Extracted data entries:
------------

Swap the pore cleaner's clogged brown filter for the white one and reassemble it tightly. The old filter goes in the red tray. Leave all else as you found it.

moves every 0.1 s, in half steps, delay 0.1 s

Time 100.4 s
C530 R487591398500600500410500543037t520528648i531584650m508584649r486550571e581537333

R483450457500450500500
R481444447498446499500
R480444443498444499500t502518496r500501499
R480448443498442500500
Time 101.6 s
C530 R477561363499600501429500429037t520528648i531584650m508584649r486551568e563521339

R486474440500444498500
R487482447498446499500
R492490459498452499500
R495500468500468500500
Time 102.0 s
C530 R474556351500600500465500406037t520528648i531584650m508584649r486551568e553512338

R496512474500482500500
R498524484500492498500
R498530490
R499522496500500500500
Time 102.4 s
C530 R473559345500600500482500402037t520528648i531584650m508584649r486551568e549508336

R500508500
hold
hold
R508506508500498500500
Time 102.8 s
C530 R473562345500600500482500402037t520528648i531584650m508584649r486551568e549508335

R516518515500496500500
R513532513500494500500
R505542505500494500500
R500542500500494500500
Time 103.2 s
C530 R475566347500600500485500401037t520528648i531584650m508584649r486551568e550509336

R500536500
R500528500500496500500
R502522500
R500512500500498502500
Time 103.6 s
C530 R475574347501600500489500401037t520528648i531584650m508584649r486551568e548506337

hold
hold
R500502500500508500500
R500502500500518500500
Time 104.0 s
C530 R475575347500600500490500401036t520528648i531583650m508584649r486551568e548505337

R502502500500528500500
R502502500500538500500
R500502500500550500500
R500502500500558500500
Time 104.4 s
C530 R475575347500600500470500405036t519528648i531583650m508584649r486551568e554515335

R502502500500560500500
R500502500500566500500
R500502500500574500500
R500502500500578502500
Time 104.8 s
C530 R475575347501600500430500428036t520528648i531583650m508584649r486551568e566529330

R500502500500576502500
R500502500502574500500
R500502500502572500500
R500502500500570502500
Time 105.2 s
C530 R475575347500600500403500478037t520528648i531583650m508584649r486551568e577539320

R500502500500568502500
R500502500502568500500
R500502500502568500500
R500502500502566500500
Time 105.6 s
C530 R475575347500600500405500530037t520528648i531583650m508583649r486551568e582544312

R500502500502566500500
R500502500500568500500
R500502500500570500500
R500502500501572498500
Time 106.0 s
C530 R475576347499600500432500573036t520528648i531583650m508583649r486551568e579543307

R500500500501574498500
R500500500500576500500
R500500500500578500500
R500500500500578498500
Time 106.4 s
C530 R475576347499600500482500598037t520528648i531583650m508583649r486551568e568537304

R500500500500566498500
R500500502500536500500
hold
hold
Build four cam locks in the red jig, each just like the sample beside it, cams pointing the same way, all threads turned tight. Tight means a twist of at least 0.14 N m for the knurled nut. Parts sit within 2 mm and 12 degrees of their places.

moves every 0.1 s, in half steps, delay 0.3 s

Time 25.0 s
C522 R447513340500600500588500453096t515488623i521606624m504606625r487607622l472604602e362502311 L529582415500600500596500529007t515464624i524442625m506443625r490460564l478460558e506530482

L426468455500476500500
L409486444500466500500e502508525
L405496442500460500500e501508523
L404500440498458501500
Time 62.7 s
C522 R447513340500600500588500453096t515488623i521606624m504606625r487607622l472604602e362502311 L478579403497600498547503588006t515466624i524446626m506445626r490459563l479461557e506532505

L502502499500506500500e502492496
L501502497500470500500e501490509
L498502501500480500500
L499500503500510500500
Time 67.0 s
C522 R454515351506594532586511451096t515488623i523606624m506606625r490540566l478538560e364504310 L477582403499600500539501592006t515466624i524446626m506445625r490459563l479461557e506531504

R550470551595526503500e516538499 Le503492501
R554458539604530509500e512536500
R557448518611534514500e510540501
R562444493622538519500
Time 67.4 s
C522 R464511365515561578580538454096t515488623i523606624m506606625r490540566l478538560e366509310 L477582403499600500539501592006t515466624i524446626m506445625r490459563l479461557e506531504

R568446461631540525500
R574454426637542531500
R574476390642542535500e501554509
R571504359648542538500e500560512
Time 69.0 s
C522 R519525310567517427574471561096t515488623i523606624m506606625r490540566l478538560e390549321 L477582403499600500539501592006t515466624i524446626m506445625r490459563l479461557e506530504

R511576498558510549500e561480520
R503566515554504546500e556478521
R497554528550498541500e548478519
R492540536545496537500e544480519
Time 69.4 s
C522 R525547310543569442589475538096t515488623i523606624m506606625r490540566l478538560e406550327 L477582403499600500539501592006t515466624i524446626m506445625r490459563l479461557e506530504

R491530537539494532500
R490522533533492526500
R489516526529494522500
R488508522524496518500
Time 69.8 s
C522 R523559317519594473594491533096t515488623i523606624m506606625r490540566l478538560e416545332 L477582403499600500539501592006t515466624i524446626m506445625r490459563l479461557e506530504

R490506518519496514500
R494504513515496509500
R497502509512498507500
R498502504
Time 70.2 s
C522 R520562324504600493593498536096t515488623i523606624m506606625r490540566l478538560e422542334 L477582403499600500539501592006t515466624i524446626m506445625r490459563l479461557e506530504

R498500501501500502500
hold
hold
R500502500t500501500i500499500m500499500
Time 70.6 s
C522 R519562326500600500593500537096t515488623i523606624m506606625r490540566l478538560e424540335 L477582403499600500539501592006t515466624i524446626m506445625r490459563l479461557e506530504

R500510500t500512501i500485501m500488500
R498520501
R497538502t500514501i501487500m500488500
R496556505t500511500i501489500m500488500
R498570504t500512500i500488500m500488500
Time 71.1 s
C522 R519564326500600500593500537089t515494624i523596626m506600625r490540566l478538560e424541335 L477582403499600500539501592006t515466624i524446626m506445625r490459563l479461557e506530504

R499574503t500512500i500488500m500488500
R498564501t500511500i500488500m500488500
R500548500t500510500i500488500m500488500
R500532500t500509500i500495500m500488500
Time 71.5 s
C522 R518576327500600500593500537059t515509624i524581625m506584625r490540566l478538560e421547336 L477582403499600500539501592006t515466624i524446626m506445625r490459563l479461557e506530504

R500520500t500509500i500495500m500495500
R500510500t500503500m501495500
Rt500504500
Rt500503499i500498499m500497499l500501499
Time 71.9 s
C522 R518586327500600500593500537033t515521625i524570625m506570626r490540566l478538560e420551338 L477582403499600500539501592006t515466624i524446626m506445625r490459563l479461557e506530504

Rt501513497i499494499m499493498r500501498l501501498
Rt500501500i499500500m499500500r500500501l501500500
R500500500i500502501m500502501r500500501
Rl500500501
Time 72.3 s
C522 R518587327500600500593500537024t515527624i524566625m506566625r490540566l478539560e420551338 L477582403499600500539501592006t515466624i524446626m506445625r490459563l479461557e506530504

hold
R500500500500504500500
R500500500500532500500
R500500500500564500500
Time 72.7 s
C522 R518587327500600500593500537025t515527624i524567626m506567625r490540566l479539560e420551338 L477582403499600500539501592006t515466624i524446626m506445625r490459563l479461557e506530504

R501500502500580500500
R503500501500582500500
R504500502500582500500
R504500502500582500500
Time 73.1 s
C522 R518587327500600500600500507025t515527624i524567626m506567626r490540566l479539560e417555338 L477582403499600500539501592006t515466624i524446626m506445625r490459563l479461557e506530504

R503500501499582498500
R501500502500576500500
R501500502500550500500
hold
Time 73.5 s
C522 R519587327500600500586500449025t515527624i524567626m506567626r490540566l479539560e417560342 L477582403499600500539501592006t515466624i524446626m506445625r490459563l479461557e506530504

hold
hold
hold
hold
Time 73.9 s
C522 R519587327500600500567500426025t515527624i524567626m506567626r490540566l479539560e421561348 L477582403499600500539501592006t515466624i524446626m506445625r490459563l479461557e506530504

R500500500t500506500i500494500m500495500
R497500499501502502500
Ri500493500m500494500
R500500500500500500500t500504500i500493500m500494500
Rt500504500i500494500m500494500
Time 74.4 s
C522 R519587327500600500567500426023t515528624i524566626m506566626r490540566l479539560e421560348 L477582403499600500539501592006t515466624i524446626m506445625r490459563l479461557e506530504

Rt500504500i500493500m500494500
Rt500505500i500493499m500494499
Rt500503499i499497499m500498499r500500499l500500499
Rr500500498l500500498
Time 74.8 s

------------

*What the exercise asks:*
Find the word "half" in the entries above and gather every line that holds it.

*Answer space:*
moves every 0.1 s, in half steps, delay 0.1 s
moves every 0.1 s, in half steps, delay 0.3 s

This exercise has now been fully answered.